Renaming a site without losing its data — separating display name from a stable identifier

A client asks you to rename a site from acme-staging to the production name acme. The moment you rename it in the app, the DB backups, screenshots, and thumbnails you had been collecting all appear to disappear.

The files are still on disk, but the new directory is empty. The data hasn’t carried over as “the same site.” It’s a trap you can fall into on day one, and we did — with our original design.

Here’s how we redesigned things so renames don’t orphan data.

Why the data appears to disappear — the site name was the key

The original design of WP Maintenance Manager decided file locations based on the site name.

backups/
  acme-staging/        ← DB backups for site "acme-staging"
    backup_20260101_120000.sql

screenshots/
  acme-staging/        ← Screenshots for the same site
    home_pre.png

After renaming acme-staging → acme, a new empty directory backups/acme/ gets created and starts from zero. The old directory is still there, but the app treats it as “some other site’s stale data” and doesn’t surface it.

Site names are natural candidates for labels, but in practice they get renamed all the time. Cleaning up client-name typos, promoting staging to production, renaming on a re-org — the reasons to rename are endless.

The fix — give every site an immutable `site_id`

Every site now carries a _id in the form site_xxxxxxxxxxxx (a UUID, 12 hex chars), and every file location now keys off that _id instead of the site name.

# core/site_id_utils.py
def generate_site_id():
    return f"site_{uuid.uuid4().hex[:12]}"

_id is assigned once and never changes. Even if the site name is renamed, the file location stays the same backups/site_a1b2c3d4e5f6/ directory — and the existing contents are still in use.

It’s a classic two-layer design: the display name (site name) is separate from the internal identifier (_id).

A migration that doesn’t break existing data

The hardest part was handling existing users whose data was already keyed by site name.

ensure_site_ids() is an idempotent migration:

Auto-generates and assigns _id only to sites that don’t have one
Leaves sites that already have a _id untouched
Uses FileLock + tempfile + os.replace() for atomic writes, so a crash mid-write won’t corrupt anything

It runs at app startup and at the entry points of site-related APIs (three paths in total). The user doesn’t have to do anything — IDs are silently assigned in the background.

The file-side migration follows the same pattern. On first launch, if backups/<site_name>/ exists, rename it to backups/<site_id>/ (but if the new-format directory already exists, leave both alone). Idempotent.

Tying logs to sites — strict + compat hybrid matching

Log entries also carry a site_id now. But existing log entries don’t have one — they were written before the rename.

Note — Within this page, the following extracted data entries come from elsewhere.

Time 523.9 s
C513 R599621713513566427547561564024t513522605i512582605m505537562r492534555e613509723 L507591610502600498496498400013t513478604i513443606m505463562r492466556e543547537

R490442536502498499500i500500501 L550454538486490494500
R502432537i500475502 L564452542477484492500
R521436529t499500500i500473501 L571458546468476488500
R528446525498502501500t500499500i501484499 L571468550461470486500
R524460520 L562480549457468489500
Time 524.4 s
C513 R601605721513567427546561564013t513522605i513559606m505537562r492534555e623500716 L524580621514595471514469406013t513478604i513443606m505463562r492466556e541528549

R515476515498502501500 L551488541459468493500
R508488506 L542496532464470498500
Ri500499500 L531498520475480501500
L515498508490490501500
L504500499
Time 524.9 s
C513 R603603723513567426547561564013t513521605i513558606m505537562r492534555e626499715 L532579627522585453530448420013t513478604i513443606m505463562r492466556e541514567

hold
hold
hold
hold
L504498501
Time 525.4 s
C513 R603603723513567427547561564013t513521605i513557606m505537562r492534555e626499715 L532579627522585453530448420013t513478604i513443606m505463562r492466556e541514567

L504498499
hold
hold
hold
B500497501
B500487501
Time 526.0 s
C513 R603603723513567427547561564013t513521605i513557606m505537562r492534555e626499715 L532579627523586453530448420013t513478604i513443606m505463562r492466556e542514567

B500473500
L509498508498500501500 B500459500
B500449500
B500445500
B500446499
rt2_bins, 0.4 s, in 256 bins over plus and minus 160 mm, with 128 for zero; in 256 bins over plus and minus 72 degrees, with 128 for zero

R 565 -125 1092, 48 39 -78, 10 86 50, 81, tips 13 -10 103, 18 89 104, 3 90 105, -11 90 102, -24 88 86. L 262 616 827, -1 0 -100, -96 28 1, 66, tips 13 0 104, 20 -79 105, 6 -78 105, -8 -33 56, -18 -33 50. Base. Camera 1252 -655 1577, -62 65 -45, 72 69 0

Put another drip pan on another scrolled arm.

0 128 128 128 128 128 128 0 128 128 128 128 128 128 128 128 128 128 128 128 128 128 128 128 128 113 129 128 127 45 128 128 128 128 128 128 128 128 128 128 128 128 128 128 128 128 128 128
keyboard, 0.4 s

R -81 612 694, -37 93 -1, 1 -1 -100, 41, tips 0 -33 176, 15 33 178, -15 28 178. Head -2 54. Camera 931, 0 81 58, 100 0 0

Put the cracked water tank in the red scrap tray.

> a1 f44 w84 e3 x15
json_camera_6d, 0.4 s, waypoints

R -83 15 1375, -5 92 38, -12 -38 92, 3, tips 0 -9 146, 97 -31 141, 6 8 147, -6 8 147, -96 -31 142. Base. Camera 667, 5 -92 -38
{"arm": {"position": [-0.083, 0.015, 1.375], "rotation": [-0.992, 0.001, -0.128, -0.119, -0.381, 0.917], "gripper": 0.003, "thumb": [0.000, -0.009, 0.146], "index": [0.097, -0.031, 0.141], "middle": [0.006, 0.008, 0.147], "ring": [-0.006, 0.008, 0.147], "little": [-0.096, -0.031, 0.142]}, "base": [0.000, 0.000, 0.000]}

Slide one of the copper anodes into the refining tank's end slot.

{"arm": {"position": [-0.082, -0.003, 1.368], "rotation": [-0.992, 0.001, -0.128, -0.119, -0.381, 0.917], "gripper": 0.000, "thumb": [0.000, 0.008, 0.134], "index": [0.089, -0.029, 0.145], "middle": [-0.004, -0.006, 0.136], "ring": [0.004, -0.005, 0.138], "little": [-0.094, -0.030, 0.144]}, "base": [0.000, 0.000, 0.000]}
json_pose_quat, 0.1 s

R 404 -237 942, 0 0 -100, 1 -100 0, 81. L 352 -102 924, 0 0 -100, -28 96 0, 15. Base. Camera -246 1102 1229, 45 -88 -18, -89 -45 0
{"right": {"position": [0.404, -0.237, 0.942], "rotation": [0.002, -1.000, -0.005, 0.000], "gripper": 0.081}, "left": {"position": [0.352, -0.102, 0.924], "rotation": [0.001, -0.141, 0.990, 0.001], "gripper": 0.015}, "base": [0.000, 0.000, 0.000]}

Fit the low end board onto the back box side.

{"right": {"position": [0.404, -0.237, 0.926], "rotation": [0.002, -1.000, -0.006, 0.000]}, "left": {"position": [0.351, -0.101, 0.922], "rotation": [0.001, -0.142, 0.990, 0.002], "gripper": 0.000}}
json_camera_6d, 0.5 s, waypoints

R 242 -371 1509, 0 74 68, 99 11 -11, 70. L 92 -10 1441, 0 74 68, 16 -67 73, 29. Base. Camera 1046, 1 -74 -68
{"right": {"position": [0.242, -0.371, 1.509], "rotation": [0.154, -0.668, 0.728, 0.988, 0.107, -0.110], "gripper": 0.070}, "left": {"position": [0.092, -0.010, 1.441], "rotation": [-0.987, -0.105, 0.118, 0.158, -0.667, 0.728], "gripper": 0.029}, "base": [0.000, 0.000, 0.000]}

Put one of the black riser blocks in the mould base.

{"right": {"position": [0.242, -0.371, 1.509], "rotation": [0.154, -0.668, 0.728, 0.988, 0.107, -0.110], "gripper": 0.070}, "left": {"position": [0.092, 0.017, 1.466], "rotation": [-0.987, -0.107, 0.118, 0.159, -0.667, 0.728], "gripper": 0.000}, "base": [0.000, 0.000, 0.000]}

The UI scoping feature (filter logs for a specific site) is implemented as a hybrid:

New logs (with site_id) → match by strict equality
Old logs (without site_id) → fall back to site_name compat matching

The result: logs from before and after a rename appear together in the same scope. The user never feels like “past history disappeared.”

A post-release blunder

For honesty: shortly after release, we shipped a bug. The is_valid_site_id validation function had a regex that only matched the new-generation format, and rejected some legitimate existing IDs.

# the broken version
SITE_ID_RE = re.compile(r'^site_[0-9a-f]{12}$')  # exactly 12 hex

A few longer ID formats — leftovers from the migration’s earlier iterations — got rejected outright, and the symptom was “every site has disappeared.” The lesson is mundane but real: fully audit existing data formats before tightening validation. Adding validation after the fact is exactly where these regressions hide.

Takeaway — separating stable identifier from display name

Separating “the name displayed to humans” from “the immutable identifier” is a classic software-design pattern, but introducing it after the product is already in production is expensive. The idempotent migration, the edit-vs-duplicate ownership split, the backward-compatible validation — drop any one of these and existing user data evaporates.

Since separating site name (display) from site_id (immutable), clients can have their site names corrected, staging promoted to production, or org-rename refactoring done — all while keeping every byte of historical data tied to the same site. Designing your file locations to trust the display name 100% on day one closes that door before you even reach for it. That’s the retrospective on this one.